Ia segera bangkit dari duduknya, dan berdiri sambil membelakangi Syafiqa.

"Lu sejak kapan di sini?"

"Sejak tadi," jawab Syafiqa sambil berjalan dan berdiri di hadapan Praja.

Praja menutup wajahnya dengan sebelah tangannya.

"Lu dengar apa yang gue omongin barusan?"

"Iya, dengar, kok. Apa perlu aku ulang lagi semuanya? Aku masih ingat."

"Gak perlu, aduh!" Praja hendak mencubit pipi Syafiqa namun ia buru-buru beristighfar dan menghentikan kelakukan konyolnya itu.

"Tadi aku gak sengaja lewat sini. Terus ngelihat ada orang aneh yang tiduran di lapangan siang hari begini. Aku khawatir aja, itu orang pingsan atau memang lagi tiduran. Takutnya dehidrasi. Jadi, ini, aku bawain kamu air mineral. Tapi ini gak ada manis-manisnya." Ujar Syafiqa membuat Praja mematung dan belakang lehernya memerah. Aneh memang, tapi begitulah Praja kalau sudah merasa salah tingkah dan malu.
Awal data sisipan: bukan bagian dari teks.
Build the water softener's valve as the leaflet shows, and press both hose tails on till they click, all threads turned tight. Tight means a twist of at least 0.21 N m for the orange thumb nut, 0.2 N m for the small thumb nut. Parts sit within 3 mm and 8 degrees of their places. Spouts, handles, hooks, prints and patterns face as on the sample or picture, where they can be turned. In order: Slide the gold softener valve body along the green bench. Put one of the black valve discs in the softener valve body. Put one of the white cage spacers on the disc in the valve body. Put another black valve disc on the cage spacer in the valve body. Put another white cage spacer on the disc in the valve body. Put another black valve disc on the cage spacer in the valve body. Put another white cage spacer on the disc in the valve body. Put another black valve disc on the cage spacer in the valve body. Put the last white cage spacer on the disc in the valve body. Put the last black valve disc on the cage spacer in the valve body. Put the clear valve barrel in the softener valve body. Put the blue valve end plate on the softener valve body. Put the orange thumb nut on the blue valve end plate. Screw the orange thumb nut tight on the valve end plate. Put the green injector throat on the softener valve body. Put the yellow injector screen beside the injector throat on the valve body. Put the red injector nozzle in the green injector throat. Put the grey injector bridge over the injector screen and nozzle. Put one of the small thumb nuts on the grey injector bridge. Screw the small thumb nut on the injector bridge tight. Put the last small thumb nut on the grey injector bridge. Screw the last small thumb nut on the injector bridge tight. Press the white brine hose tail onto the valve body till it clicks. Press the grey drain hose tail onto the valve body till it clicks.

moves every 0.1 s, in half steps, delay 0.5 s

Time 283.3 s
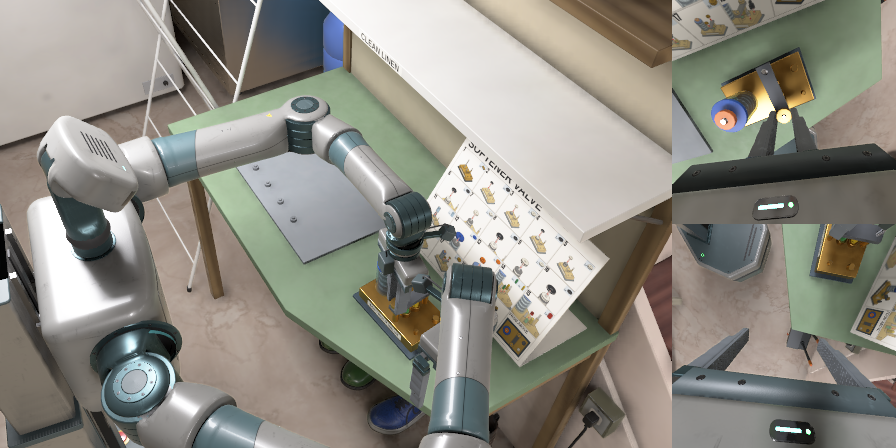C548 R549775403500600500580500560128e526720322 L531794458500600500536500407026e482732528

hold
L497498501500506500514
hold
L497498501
Praja mengambil air mineral itu dengan gerakan tangan yang cepat karena salting.

"Makasih."

"Iya, sama-sama. Yaudah, aku pamit dulu, ya?"

"Tunggu, lu masih ingat gue?"

Syafiqa tersenyum simpul, "masih. Praja, kan? Makasih ya untuk semuanya waktu itu."
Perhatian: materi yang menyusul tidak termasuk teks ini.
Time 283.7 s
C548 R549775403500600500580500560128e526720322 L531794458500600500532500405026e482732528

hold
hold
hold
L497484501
Praja semakin merasa panas, ia benar-benar merasa bahagia saat ini. Rasanya ingin terbang ke langit ketujuh. Mendapat ucapan terima kasih dari perempuan yang ia taksir sejak SMA sudah mampu membuatnya girang bukan kepalang. 

"Kenapa chat gue gak pernah dibalas? Lu gak suka sama gue?"

"Bukan, gak gitu. Aku benar-benar sibuk. Aku dapat beasiswa di sini. Jadi aku gak boleh malas atau bersantai. Aku takut aja nilaiku turun. Aku harus giat."

"Gue juga, kok. Kita sama. Tapi, beneran lu gak bisa santai sedikit? Hidup juga harus dinikmati, kan? Gue lihat kemarin sampai hampir malam juga lu di perpustakaan. Jangan terlalu memaksakan diri."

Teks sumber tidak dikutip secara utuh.